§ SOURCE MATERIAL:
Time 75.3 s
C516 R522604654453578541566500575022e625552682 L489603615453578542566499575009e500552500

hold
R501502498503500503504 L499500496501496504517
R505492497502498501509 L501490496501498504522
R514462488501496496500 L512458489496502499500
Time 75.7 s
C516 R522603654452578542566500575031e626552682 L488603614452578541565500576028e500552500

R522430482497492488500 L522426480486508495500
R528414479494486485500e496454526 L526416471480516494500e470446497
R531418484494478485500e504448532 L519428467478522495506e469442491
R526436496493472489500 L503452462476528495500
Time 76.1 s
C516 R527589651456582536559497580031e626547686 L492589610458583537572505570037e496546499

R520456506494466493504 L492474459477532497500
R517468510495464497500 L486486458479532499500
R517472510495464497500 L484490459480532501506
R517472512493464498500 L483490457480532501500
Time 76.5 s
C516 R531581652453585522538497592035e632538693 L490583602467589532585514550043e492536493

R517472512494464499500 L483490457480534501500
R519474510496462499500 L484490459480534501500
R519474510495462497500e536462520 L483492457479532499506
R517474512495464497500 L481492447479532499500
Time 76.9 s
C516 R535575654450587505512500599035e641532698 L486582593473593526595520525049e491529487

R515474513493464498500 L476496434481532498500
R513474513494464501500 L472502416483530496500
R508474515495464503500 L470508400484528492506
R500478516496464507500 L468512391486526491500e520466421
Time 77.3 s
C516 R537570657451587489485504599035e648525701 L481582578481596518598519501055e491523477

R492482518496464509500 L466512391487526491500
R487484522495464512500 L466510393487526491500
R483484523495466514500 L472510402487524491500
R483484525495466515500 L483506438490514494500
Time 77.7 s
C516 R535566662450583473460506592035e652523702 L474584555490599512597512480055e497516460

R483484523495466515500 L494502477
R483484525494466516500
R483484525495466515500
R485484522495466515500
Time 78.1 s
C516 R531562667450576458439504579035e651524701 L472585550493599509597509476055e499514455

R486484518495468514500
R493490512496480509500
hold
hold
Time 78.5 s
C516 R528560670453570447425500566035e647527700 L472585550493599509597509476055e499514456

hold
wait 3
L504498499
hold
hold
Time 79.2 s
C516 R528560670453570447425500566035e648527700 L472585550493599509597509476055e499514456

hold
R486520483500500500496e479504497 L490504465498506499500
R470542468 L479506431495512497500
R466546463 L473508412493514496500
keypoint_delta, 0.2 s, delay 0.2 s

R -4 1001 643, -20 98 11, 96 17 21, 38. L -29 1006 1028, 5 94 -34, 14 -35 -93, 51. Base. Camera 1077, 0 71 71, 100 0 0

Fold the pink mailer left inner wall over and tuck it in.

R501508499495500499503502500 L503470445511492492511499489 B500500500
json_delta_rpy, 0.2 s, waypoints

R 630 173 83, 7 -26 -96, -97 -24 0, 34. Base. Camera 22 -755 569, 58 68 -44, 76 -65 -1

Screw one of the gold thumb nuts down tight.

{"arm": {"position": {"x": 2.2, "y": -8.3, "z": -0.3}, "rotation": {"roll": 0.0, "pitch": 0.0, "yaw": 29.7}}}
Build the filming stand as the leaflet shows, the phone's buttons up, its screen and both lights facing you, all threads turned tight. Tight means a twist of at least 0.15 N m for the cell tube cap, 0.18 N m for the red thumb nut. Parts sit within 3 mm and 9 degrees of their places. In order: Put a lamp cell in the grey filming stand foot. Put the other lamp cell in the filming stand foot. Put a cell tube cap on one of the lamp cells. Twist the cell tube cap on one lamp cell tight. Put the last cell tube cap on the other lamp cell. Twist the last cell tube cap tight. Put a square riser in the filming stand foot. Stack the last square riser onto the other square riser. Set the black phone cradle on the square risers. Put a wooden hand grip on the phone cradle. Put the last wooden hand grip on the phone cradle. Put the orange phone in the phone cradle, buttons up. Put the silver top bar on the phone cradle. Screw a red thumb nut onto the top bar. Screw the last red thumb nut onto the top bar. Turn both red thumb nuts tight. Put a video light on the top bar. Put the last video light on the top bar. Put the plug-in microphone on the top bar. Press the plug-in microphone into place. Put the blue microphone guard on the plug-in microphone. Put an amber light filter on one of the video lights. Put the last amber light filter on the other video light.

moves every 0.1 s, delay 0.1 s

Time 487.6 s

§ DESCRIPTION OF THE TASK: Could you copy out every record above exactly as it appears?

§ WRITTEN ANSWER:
Time 75.3 s
C516 R522604654453578541566500575022e625552682 L489603615453578542566499575009e500552500

hold
R501502498503500503504 L499500496501496504517
R505492497502498501509 L501490496501498504522
R514462488501496496500 L512458489496502499500
Time 75.7 s
C516 R522603654452578542566500575031e626552682 L488603614452578541565500576028e500552500

R522430482497492488500 L522426480486508495500
R528414479494486485500e496454526 L526416471480516494500e470446497
R531418484494478485500e504448532 L519428467478522495506e469442491
R526436496493472489500 L503452462476528495500
Time 76.1 s
C516 R527589651456582536559497580031e626547686 L492589610458583537572505570037e496546499

R520456506494466493504 L492474459477532497500
R517468510495464497500 L486486458479532499500
R517472510495464497500 L484490459480532501506
R517472512493464498500 L483490457480532501500
Time 76.5 s
C516 R531581652453585522538497592035e632538693 L490583602467589532585514550043e492536493

R517472512494464499500 L483490457480534501500
R519474510496462499500 L484490459480534501500
R519474510495462497500e536462520 L483492457479532499506
R517474512495464497500 L481492447479532499500
Time 76.9 s
C516 R535575654450587505512500599035e641532698 L486582593473593526595520525049e491529487

R515474513493464498500 L476496434481532498500
R513474513494464501500 L472502416483530496500
R508474515495464503500 L470508400484528492506
R500478516496464507500 L468512391486526491500e520466421
Time 77.3 s
C516 R537570657451587489485504599035e648525701 L481582578481596518598519501055e491523477

R492482518496464509500 L466512391487526491500
R487484522495464512500 L466510393487526491500
R483484523495466514500 L472510402487524491500
R483484525495466515500 L483506438490514494500
Time 77.7 s
C516 R535566662450583473460506592035e652523702 L474584555490599512597512480055e497516460

R483484523495466515500 L494502477
R483484525494466516500
R483484525495466515500
R485484522495466515500
Time 78.1 s
C516 R531562667450576458439504579035e651524701 L472585550493599509597509476055e499514455

R486484518495468514500
R493490512496480509500
hold
hold
Time 78.5 s
C516 R528560670453570447425500566035e647527700 L472585550493599509597509476055e499514456

hold
wait 3
L504498499
hold
hold
Time 79.2 s
C516 R528560670453570447425500566035e648527700 L472585550493599509597509476055e499514456

hold
R486520483500500500496e479504497 L490504465498506499500
R470542468 L479506431495512497500
R466546463 L473508412493514496500
keypoint_delta, 0.2 s, delay 0.2 s

R -4 1001 643, -20 98 11, 96 17 21, 38. L -29 1006 1028, 5 94 -34, 14 -35 -93, 51. Base. Camera 1077, 0 71 71, 100 0 0

Fold the pink mailer left inner wall over and tuck it in.

R501508499495500499503502500 L503470445511492492511499489 B500500500
json_delta_rpy, 0.2 s, waypoints

R 630 173 83, 7 -26 -96, -97 -24 0, 34. Base. Camera 22 -755 569, 58 68 -44, 76 -65 -1

Screw one of the gold thumb nuts down tight.

{"arm": {"position": {"x": 2.2, "y": -8.3, "z": -0.3}, "rotation": {"roll": 0.0, "pitch": 0.0, "yaw": 29.7}}}
Build the filming stand as the leaflet shows, the phone's buttons up, its screen and both lights facing you, all threads turned tight. Tight means a twist of at least 0.15 N m for the cell tube cap, 0.18 N m for the red thumb nut. Parts sit within 3 mm and 9 degrees of their places. In order: Put a lamp cell in the grey filming stand foot. Put the other lamp cell in the filming stand foot. Put a cell tube cap on one of the lamp cells. Twist the cell tube cap on one lamp cell tight. Put the last cell tube cap on the other lamp cell. Twist the last cell tube cap tight. Put a square riser in the filming stand foot. Stack the last square riser onto the other square riser. Set the black phone cradle on the square risers. Put a wooden hand grip on the phone cradle. Put the last wooden hand grip on the phone cradle. Put the orange phone in the phone cradle, buttons up. Put the silver top bar on the phone cradle. Screw a red thumb nut onto the top bar. Screw the last red thumb nut onto the top bar. Turn both red thumb nuts tight. Put a video light on the top bar. Put the last video light on the top bar. Put the plug-in microphone on the top bar. Press the plug-in microphone into place. Put the blue microphone guard on the plug-in microphone. Put an amber light filter on one of the video lights. Put the last amber light filter on the other video light.

moves every 0.1 s, delay 0.1 s

Time 487.6 s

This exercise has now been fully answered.